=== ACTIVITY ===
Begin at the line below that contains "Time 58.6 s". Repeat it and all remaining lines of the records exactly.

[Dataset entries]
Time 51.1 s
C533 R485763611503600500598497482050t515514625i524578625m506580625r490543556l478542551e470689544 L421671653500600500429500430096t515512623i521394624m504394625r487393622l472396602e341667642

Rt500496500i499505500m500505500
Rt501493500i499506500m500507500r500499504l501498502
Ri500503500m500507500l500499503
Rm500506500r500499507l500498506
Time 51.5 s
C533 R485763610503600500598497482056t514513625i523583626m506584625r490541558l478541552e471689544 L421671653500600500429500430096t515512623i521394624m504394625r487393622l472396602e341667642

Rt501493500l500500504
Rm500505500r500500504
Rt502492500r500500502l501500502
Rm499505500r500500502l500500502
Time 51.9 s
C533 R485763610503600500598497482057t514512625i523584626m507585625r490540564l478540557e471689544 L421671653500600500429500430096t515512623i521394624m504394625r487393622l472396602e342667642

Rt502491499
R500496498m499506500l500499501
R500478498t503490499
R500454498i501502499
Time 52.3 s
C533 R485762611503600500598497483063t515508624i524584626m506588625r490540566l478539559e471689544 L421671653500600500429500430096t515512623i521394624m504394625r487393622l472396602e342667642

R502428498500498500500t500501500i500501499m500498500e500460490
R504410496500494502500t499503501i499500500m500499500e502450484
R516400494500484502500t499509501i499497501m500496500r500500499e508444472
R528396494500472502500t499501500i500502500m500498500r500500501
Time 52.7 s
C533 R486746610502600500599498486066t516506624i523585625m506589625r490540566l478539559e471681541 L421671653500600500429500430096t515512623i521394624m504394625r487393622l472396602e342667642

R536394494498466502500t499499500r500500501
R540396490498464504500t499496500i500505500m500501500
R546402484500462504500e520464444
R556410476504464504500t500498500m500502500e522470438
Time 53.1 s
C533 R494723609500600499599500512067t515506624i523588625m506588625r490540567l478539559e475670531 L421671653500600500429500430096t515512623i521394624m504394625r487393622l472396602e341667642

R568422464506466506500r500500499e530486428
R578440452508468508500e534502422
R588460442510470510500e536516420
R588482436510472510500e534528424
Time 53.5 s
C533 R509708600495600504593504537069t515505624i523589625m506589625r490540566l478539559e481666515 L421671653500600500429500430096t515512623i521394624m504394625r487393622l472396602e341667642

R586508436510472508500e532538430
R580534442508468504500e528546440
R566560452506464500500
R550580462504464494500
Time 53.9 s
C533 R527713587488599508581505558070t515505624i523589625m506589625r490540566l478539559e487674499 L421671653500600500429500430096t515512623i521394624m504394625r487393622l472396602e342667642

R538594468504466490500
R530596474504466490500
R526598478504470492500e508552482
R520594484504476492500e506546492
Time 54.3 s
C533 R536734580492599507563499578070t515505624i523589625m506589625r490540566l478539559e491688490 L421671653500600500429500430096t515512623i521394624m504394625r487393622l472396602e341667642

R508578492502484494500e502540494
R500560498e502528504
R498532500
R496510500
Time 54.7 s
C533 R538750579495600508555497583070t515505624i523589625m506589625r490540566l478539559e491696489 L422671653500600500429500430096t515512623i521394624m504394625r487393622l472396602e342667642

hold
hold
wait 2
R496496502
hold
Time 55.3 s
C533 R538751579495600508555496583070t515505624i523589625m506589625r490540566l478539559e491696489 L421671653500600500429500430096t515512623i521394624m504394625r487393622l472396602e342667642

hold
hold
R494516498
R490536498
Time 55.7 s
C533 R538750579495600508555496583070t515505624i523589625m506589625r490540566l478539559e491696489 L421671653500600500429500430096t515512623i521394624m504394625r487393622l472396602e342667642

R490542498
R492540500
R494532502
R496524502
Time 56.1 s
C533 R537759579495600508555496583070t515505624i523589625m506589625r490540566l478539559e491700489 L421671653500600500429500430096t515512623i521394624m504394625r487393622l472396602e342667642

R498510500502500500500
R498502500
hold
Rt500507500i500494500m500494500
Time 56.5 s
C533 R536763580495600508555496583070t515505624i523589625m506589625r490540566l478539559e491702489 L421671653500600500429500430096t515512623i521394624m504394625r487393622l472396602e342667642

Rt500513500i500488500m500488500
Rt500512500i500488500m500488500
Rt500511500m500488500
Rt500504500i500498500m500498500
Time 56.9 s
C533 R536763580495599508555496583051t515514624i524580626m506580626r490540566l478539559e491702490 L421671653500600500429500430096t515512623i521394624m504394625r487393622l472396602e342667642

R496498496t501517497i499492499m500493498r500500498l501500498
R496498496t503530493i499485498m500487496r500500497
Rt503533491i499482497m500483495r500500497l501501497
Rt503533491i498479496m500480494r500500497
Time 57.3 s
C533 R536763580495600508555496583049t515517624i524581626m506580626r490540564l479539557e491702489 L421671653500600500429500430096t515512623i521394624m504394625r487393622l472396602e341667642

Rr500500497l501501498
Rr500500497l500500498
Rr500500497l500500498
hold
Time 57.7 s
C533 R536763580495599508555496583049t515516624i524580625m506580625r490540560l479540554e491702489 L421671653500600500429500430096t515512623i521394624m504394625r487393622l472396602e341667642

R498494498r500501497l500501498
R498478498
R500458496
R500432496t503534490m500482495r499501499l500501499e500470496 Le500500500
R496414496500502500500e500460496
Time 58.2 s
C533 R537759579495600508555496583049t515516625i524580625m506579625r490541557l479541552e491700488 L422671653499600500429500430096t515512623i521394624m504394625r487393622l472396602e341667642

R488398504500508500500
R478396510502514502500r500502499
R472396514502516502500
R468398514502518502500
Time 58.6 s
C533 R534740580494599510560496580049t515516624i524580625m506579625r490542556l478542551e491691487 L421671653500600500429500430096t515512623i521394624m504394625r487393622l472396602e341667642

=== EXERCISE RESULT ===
Time 58.6 s
C533 R534740580494599510560496580049t515516624i524580625m506579625r490542556l478542551e491691487 L421671653500600500429500430096t515512623i521394624m504394625r487393622l472396602e341667642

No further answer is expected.